Sixpence in earnest of the bearward

Beatrice, from Much Ado About Nothing (2.1.~30-35):

He that hath a beard is more than a youth, and he that hath
no beard is less than a man: and he that is more than
a youth is not for me, and he that is less than a man,
I am not for him: therefore, I will even take sixpence in
earnest of the bearward, and lead his apes into hell.

‘Bearward’ – and its variants ‘berrord’ in the Quarto text and ‘bearherd’ in Folio 3 – are the sorts of dead words I enjoy looking into. Here the OED gives a surprising multiplicity of forms:

α. Middle English barrewarde, Middle English berewarde, Middle English–1500s barwarde, Middle English–1500s bereward, Middle English–1500s berward, Middle English–1500s berwarde, 1500s bearwarde, 1500s–1600s beareward, 1600s– bearward.

β. 1500s–1600s bearard, 1600s bearerd, 1600s berard, 1600s berod, 1600s berrord, 1800s berrod (English regional).

and takes Folio 3’s ‘bearherd’ as a later synonym with a different second root element (out of curiosity I checked ‘shepherd’ and found that it had the same change in reverse in the early 17th century – breaking off into a soon-defunct ‘sheepward’).

The definition of bearward is given as:

In Britain: a person who takes care of bears, bulls, apes, or other animals, training and managing them for displays of public entertainment, such as baiting and dancing. Now historical.

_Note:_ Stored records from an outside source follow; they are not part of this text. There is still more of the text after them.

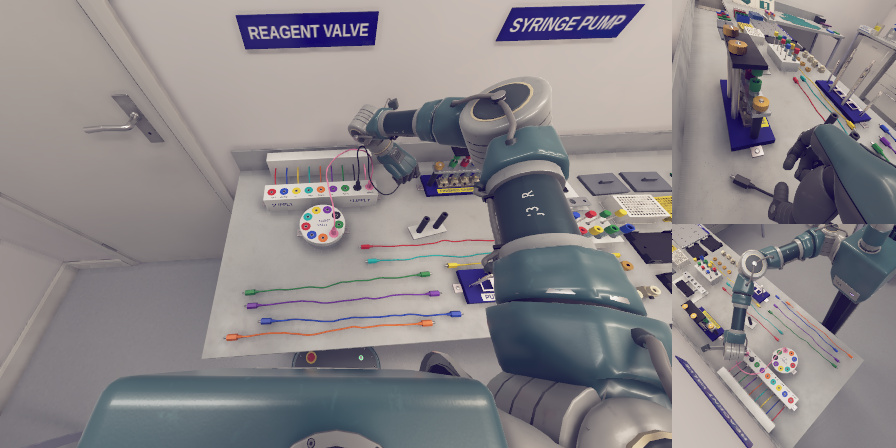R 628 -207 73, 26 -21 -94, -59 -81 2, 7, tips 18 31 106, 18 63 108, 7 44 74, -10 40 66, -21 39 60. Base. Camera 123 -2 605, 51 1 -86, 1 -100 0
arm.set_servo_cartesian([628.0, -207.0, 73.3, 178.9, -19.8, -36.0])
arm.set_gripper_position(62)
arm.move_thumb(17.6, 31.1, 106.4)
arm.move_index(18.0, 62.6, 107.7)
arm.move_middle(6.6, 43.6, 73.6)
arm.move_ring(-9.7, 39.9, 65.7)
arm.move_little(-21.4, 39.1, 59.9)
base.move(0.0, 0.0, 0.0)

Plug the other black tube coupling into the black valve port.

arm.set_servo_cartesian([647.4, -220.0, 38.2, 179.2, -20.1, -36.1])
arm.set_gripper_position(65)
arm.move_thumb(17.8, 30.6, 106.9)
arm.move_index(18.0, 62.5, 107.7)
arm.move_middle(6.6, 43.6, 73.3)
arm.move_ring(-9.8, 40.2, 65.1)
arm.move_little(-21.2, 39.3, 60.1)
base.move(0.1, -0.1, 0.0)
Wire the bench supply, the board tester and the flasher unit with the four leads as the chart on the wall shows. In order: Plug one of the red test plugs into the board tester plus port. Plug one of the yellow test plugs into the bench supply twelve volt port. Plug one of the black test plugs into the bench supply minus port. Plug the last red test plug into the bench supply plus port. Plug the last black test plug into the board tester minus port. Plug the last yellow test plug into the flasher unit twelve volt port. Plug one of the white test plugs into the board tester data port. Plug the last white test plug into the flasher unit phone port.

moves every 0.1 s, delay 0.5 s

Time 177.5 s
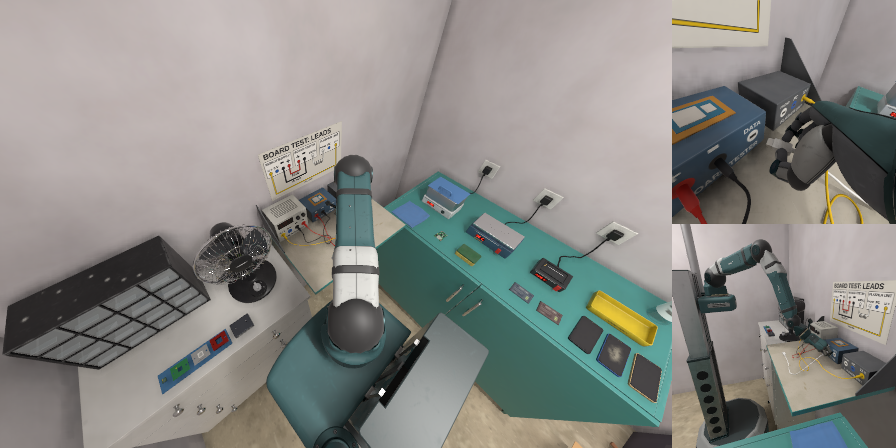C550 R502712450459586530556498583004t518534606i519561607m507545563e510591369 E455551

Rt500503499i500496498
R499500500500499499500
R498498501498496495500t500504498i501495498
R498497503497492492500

The expansion to animals beyond bears feels a bit odd at first and might seem a Shakespearean innovation if there weren’t an example from 1551 ( in John Bale’s The first two parts of the Actes, or vnchast examples of the Englysh votaryes) that confirms the earlier broader application:

They played with those worldly the bearwardes ded with their apes and their beares.

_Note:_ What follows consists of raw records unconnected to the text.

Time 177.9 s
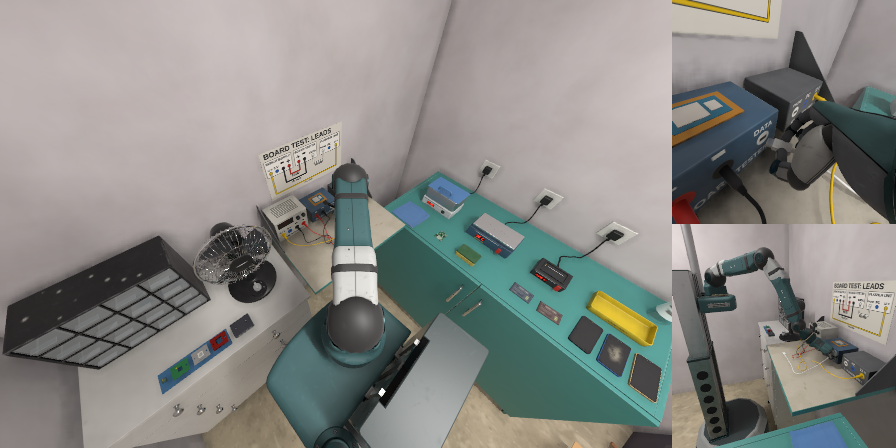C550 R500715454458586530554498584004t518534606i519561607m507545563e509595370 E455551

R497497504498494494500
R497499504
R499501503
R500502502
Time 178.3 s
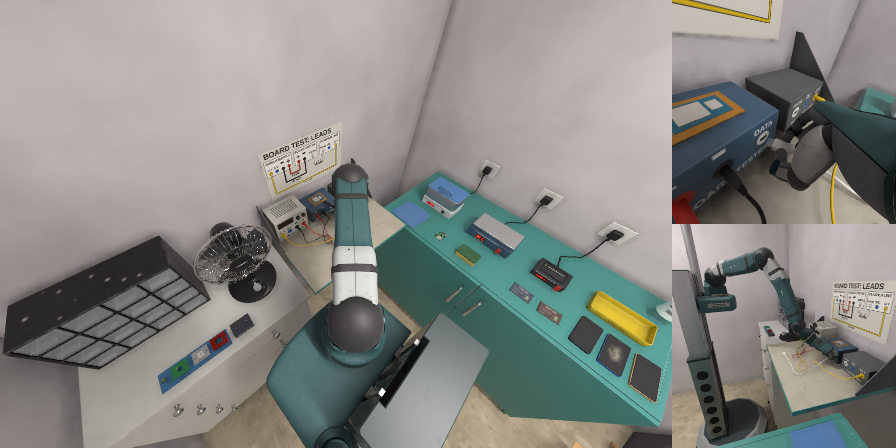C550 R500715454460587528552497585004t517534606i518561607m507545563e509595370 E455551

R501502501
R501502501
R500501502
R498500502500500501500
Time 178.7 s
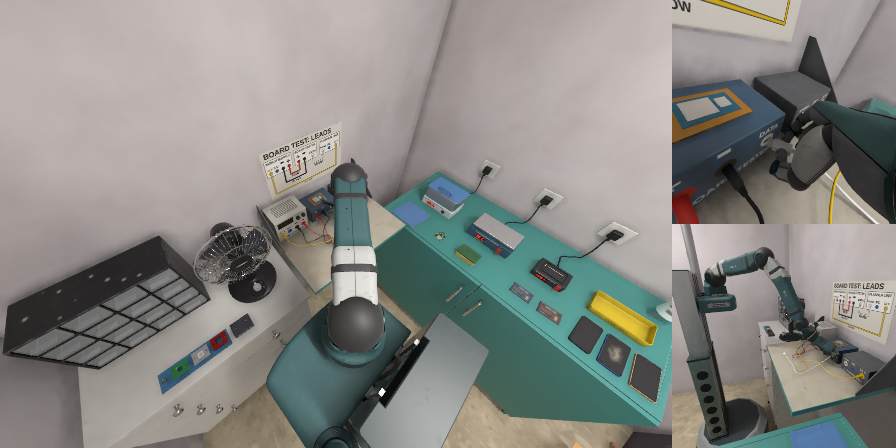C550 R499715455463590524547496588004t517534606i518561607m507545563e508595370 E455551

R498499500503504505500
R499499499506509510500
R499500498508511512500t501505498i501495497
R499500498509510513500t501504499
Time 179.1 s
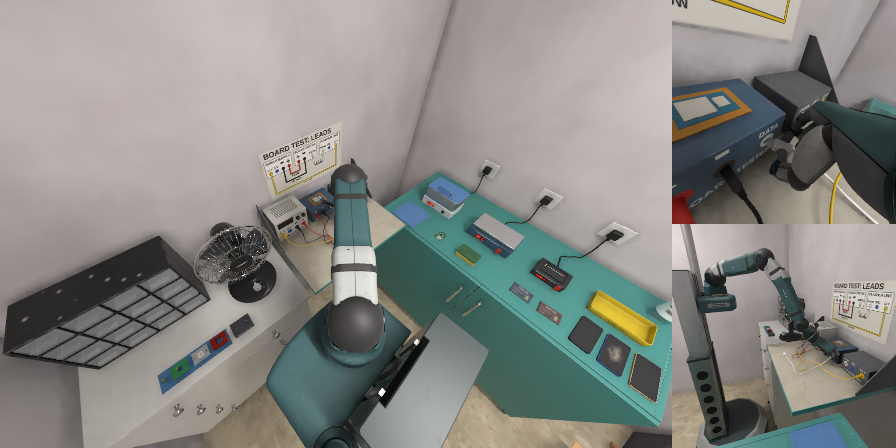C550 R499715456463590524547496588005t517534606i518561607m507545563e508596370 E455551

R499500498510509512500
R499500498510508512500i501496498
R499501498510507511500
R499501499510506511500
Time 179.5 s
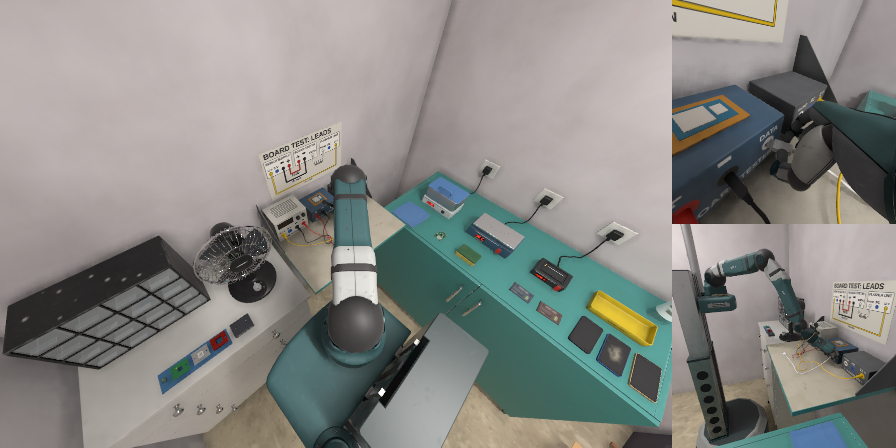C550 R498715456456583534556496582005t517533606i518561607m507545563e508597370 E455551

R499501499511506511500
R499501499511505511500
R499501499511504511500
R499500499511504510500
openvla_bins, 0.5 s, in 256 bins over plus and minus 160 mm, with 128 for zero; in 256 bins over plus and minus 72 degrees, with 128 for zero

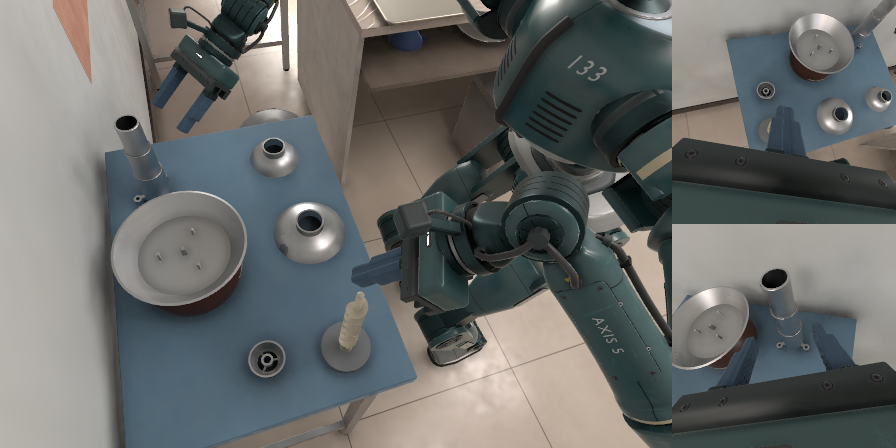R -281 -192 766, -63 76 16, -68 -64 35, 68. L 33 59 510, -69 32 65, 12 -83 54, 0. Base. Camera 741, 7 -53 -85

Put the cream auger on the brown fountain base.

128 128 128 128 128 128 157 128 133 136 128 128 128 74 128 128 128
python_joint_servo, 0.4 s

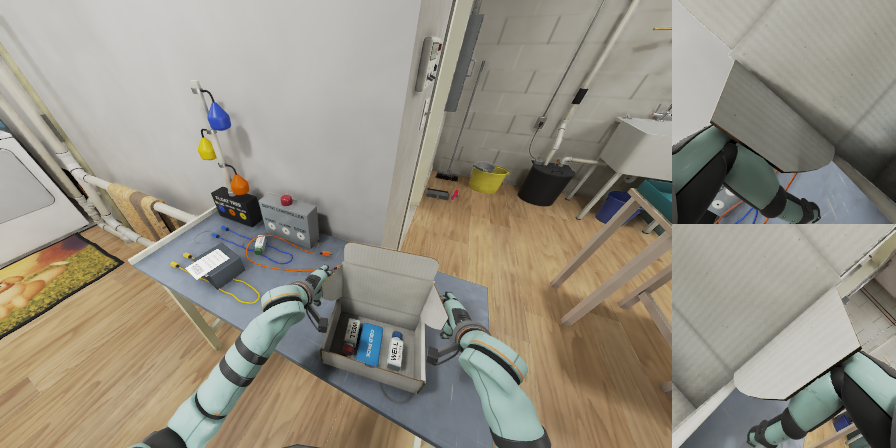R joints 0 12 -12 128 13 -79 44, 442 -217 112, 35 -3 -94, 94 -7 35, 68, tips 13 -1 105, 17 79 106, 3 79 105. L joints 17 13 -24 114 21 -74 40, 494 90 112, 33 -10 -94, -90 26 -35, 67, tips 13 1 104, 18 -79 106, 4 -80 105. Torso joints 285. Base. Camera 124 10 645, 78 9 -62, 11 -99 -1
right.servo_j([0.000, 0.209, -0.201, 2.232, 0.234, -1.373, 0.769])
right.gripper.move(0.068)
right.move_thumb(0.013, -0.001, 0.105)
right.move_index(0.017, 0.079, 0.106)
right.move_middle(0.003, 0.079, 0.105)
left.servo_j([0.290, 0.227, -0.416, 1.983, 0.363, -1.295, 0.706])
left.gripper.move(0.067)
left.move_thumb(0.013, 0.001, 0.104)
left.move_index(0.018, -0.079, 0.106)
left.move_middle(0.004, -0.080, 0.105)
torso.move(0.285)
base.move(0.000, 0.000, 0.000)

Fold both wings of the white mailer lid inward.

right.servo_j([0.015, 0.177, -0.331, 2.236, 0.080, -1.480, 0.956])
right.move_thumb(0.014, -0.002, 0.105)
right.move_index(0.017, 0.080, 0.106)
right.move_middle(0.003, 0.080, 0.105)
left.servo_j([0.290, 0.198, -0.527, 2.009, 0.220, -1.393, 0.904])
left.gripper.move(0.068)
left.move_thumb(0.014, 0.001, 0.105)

But even with its wider scope, ‘bearward’ didn’t displace more the particular terms. For apes alone I quickly found ‘ape-bearer’, ‘ape-keeper’, ‘ape-leader’, and (predictably) ‘ape-ward’. The first of these is used by Shakespeare twenty years later in A Winters Tale (4.3.94 – “I know this man well, he hath bene since an Ape-bearer.”) and, except for ‘ape-ward’ (with a single citation from Piers Plowman in 1362), the rest show continued life into the 17th century.

So why bearward here instead of an ape-word? Because it – along with variants ‘berrord’ and ‘bearherd’ – would have been a near homophone for ‘beard’ that Beatrice uses twice at the start of the quoted lines and the bard can’t turn down a sound similarity, especially when it so deftly smooths the transition to a proverb that I’ll make a post about shortly.